To make Alloes of beef
PERIOD: England, late 15th c. | SOURCE: MS Pepys 1047 | CLASS: Authentic
DESCRIPTION: Beef rolls, stuffed with onions & herbs and roasted on skewers.
Facsimile of receipt from the original manuscript:
Transcription of original receipt:
To make Alloes (8.1) of beef
Take lene beef and cut hym in thyn pecys and lay hit on A borde then take sewet of motton or of beef and herbys and onyons hackyd small to gether then straw thy leshes of beef with powder of pepur and a lytell salt and strew on thy sewet and the herbys. And rolle them up ther yn put them on a broche (8.2) and roste them and serue them up hote.
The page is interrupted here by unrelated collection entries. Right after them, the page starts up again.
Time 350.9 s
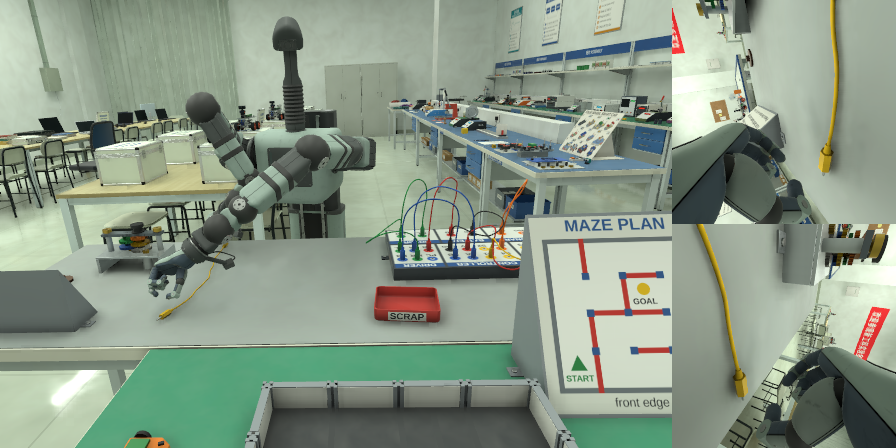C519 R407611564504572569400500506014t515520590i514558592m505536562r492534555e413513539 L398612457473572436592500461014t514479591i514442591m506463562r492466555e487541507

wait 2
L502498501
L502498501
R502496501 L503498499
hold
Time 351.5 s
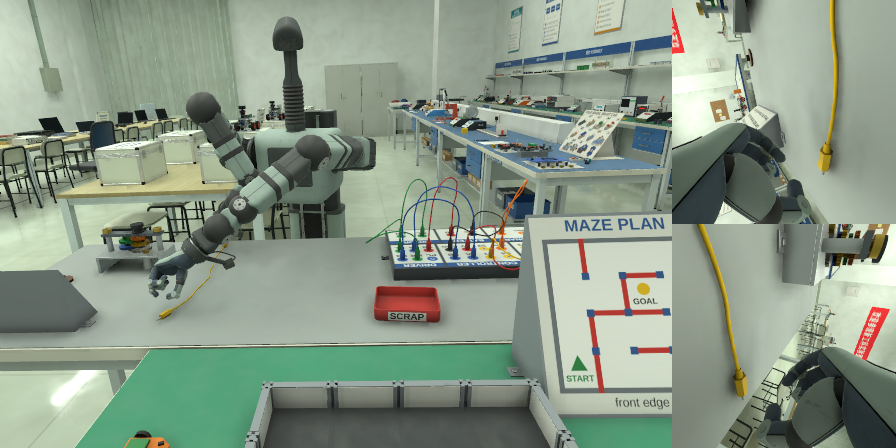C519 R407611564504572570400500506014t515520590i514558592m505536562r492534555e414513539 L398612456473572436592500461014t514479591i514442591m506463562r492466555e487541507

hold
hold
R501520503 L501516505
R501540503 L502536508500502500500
To make rolls (8.1) of beef.
Take lean beef and cut him in thin pieces and lay it on a board. Then take suet of mutton or of beef and herbs and onions hacked small together. Then strew thy slices of beef with powder of pepper and a little salt and strew on your suet and the herbs. And roll them up there in, put them on a spit (8.2) and roast them and serve them up hot.
(8.1) alloes - stuffed meat rolls, meant to resemble larks or small birds. Also spelled aloes & often translated as "veal birds," it is from the Old French word for "larks." See Hieatt, Curye on Inglisch, p. 169.
(8.2) broche - spit or skewer. See the definition for brocche in Austin, p. 122 and for broche in Hieatt, Curye on Inglysh, p. 174. The word survives today as broach.